As follow-up to my comments on this thread http://swordscrossed.org/node/2283, I am setting up this thread for your contributions to a project of mine, any and all of which I'd greatly appreciate.
I may update this diary at a later point, but for now:
I see a big, big problem in America today. There is a downward trend in quality and productiveness of political discourse, driven by increasing partisanship and increasingly selective media consumption and participation, which are mutually reinforcing trends. The result is an increasing tendency to base opinions on distorted information and often flawed logic as well, a hardening of opinions / closing of minds, and a strong tendency to reflexively reject contrary information and arguments rather than engage in critical thought and rational discussion/debate.
The result is not only a deterioriation of our intellectual environment, a harm in itself, but even more importantly suboptimal policy that harms the nation and the world.
While talk radio is obviously a classic example of these dynamics -- this mindset and this conduct -- perhaps nowhere are these dynamics on display more clearly than on partisan "echo chamber" blogs on which people basically ideologically inbreed and cultivate the aforementioned bad habits in thinking and behavior, while developing a general "us vs. them", "good vs. evil" battlefield mindset. Very often when someone shows up with a legitimate challenge to one of the group's partisan talking points, he is met with personal attacks, ridicule, straw men, various forms of evasiveness, and banning by the moderator, usually under some bogus pretext of inappropriate tone or inadequate responsiveness to others, or some other excuse that is at best the blatant application of a double standard.
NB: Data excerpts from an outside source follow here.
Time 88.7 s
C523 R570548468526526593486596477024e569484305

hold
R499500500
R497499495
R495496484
I have been conducting a personal project involving collecting examples of the above dynamics for analysis.
I ask you to please provide links to threads illustrating the above dynamics, accompanied by whatever explanation and commentary you would be so kind as to provide. Also, links to any articles/columns, books, TV/radio discussion, etc. on this subject would be useful as well.
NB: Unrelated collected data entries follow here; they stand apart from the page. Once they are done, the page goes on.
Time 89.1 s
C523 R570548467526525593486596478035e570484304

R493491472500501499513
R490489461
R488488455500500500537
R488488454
You can either post them here or email them to me at BrooksBud@aol.com
SwordsCrossed is an oasis in the desert of partisan political blogs. And I think the generally superior discussion/debate on SC is results from SC's format as a meeting place for people of all ideological perspectives. First, because SC is not a partisan echo chamber, diarists and commenters generally can't get away with the kind of garbage tactics (ridicule in lieu of argument, straw men, evasiveness, etc.) that they can in an echo chamber. Second, because SC provides this kind of superior intellectual environment, people who don't want to spend all their time in echo chambers -- because they are more intellectually curious and open-minded and because they desire rational, substantive discussion/debate, stripped of sacrosanct partisan myths, come here.
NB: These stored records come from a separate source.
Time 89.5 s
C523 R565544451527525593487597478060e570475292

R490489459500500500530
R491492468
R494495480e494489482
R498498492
That's why I am hopeful that I can get some great input from you guys.
THANKS !!
__________________________
Ok, lemme scroll back through my comment history
on dKos looking for fights...
Here's one on abortion
. I was probably still annoyed by this
from a few days earlier.
Here's one on Ahnold
.
Redstate doesn't have much of a comment tracking function last I checked. Using google, let's see if I can unearth anything juicy...
Well, there's this quarrel about Hackett
but that's not really a partisan issue.
Oh, Murtha's comments
on Haditha was a heated one, although the indenting is lost from that thread so it's impossible to follow now.
There's a lot more, but I don't have the patience to look for it right now.
__________________________Come, my friends. 'Tis not too late to seek a newer world -- Tennyson
Some examples
This post of mine on GNN links to a Feministe thread that I think works as an example.
__________________________I came. I saw. I posted.
Veni, Vidi, Bitchy.
range of participation
Blogs are more or less participatory. At one extreme there are "blogs" that allow no feedback--there is simply a select set of authors who get to spout their views.
At the other extreme are blog communities -- where comments are the norm, and regualar members are invited to post their own blog essays.
I'd guess that message homogeneity decreases as blogs become more participatory, but at the same time, the "echo chamber" effect may become magnified as the responses validate the message.
__________________________"You have seen how a man was made a slave; you shall see how a slave was made a man." --Frederick Douglas
Thanks very much for the
Thanks very much for the examples (links) so far. Keep 'em comin' !
I look forward to discussing.
Some other analysis
I noticed this
via Andrew Sullivan.
It's probably right up your alley.
__________________________I never broke the law; I am the law! --
George W. BushJudge DreddI'm listening to...
Good stuff -- thanks! I'll
Good stuff -- thanks!
I'll contact the authors at some point to discuss.
Left wingers read opposing view points more often.
In our society, people are rewarded for pretending to be certain about things they're clearly not certain about. -- Sam Harris,
This is funny. Yes, sad,
This is funny. Yes, sad, too, but funny.
Several weeks ago Mark Thoma, hyperpartisan economics/political blogger of his Economist's View, banned me, after having the practice for a while of selectively deleting my comments (and on some occasions replacing my text with blatant, gross misrepresentations of what I had said in the deleted comments in terms of substance and/or nature, to try to make the deletion seem justified).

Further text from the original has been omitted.